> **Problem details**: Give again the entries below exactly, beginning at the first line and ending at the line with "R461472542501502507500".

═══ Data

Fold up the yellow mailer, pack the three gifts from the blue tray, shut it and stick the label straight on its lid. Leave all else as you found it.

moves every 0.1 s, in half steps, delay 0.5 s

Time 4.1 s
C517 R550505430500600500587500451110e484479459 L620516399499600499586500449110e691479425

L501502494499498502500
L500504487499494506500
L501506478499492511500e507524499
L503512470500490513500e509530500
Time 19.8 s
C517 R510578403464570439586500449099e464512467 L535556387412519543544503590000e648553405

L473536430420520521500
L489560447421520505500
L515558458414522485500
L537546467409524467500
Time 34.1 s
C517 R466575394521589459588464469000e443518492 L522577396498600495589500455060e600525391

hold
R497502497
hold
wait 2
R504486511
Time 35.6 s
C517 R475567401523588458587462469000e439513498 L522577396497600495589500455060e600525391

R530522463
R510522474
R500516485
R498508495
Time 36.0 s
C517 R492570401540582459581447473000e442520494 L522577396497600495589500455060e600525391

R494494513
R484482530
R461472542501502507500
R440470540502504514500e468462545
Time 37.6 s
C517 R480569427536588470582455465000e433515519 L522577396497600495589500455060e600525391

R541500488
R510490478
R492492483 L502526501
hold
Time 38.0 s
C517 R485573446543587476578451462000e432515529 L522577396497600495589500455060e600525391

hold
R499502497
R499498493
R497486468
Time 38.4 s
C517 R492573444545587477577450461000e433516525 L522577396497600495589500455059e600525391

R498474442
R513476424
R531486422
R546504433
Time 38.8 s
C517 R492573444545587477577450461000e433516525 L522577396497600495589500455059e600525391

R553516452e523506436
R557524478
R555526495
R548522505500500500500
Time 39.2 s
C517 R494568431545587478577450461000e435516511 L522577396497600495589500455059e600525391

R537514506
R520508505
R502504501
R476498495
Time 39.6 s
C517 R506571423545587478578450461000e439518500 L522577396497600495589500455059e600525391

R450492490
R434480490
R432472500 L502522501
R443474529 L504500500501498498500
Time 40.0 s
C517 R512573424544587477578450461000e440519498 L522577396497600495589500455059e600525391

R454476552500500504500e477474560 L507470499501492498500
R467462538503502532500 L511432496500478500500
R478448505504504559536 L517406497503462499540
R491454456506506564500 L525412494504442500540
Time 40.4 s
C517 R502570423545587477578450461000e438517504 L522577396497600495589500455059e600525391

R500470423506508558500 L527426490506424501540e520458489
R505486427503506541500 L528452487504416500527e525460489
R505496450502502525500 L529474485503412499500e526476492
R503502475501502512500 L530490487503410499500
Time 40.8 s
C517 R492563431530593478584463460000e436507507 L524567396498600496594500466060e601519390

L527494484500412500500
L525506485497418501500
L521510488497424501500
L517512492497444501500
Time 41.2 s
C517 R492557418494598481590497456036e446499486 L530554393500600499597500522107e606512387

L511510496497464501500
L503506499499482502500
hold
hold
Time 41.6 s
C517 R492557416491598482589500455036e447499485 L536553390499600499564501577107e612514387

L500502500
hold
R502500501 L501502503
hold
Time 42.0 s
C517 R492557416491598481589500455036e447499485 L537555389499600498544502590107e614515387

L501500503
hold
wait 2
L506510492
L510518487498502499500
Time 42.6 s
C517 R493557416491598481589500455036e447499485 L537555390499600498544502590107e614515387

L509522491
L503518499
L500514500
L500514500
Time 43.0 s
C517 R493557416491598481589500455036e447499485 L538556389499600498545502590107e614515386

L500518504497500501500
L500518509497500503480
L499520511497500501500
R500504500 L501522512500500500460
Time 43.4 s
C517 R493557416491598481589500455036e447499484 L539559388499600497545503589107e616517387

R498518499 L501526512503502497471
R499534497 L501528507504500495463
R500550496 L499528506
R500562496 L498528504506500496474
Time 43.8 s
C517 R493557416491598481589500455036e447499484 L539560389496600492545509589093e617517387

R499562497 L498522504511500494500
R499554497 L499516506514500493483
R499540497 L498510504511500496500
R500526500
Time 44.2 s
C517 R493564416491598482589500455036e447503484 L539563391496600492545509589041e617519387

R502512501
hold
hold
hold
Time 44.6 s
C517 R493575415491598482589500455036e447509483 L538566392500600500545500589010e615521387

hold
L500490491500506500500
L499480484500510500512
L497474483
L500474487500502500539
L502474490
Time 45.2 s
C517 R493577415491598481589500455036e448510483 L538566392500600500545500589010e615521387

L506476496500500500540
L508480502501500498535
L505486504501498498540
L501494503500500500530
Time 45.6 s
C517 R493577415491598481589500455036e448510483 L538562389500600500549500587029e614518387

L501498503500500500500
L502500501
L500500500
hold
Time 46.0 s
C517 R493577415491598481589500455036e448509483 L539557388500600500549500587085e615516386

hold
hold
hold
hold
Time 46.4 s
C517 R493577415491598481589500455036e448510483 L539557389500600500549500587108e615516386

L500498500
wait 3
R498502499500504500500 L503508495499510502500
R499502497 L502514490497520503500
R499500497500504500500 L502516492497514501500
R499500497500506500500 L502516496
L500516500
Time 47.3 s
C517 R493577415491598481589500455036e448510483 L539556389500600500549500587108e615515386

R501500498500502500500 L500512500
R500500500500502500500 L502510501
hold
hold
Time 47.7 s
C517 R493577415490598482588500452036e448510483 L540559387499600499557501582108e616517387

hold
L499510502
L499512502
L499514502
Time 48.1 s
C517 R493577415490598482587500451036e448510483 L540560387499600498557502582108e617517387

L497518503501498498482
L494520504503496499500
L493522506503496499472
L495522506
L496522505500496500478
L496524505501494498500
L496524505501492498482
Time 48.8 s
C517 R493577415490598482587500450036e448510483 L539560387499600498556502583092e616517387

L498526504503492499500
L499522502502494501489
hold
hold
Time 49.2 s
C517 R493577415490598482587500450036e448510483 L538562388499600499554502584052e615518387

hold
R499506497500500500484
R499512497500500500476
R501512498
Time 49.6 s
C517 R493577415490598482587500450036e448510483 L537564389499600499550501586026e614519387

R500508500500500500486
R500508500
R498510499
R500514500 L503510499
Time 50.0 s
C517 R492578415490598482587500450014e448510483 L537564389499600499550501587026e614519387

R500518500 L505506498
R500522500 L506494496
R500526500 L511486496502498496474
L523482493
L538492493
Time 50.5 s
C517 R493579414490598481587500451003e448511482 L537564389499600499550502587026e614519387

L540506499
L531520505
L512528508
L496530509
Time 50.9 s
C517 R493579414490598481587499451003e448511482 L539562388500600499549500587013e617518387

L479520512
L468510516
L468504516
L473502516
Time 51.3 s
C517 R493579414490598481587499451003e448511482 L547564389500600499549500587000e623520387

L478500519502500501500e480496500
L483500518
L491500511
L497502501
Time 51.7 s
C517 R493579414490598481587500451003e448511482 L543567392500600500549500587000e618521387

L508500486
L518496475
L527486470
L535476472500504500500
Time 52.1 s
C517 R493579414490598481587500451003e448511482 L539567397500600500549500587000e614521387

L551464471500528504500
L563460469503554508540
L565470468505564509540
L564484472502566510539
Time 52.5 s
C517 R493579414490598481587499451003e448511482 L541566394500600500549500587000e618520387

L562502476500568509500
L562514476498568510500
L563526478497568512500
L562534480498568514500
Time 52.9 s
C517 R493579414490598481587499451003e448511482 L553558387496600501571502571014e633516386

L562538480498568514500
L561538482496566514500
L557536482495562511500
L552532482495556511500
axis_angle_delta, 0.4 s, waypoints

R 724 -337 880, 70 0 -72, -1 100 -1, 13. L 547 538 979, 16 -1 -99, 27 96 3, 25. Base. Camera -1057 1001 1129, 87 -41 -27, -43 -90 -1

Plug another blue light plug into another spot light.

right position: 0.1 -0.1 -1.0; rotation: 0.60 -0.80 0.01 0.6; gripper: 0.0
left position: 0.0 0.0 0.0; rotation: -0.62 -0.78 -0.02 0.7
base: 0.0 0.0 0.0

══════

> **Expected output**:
Fold up the yellow mailer, pack the three gifts from the blue tray, shut it and stick the label straight on its lid. Leave all else as you found it.

moves every 0.1 s, in half steps, delay 0.5 s

Time 4.1 s
C517 R550505430500600500587500451110e484479459 L620516399499600499586500449110e691479425

L501502494499498502500
L500504487499494506500
L501506478499492511500e507524499
L503512470500490513500e509530500
Time 19.8 s
C517 R510578403464570439586500449099e464512467 L535556387412519543544503590000e648553405

L473536430420520521500
L489560447421520505500
L515558458414522485500
L537546467409524467500
Time 34.1 s
C517 R466575394521589459588464469000e443518492 L522577396498600495589500455060e600525391

hold
R497502497
hold
wait 2
R504486511
Time 35.6 s
C517 R475567401523588458587462469000e439513498 L522577396497600495589500455060e600525391

R530522463
R510522474
R500516485
R498508495
Time 36.0 s
C517 R492570401540582459581447473000e442520494 L522577396497600495589500455060e600525391

R494494513
R484482530
R461472542501502507500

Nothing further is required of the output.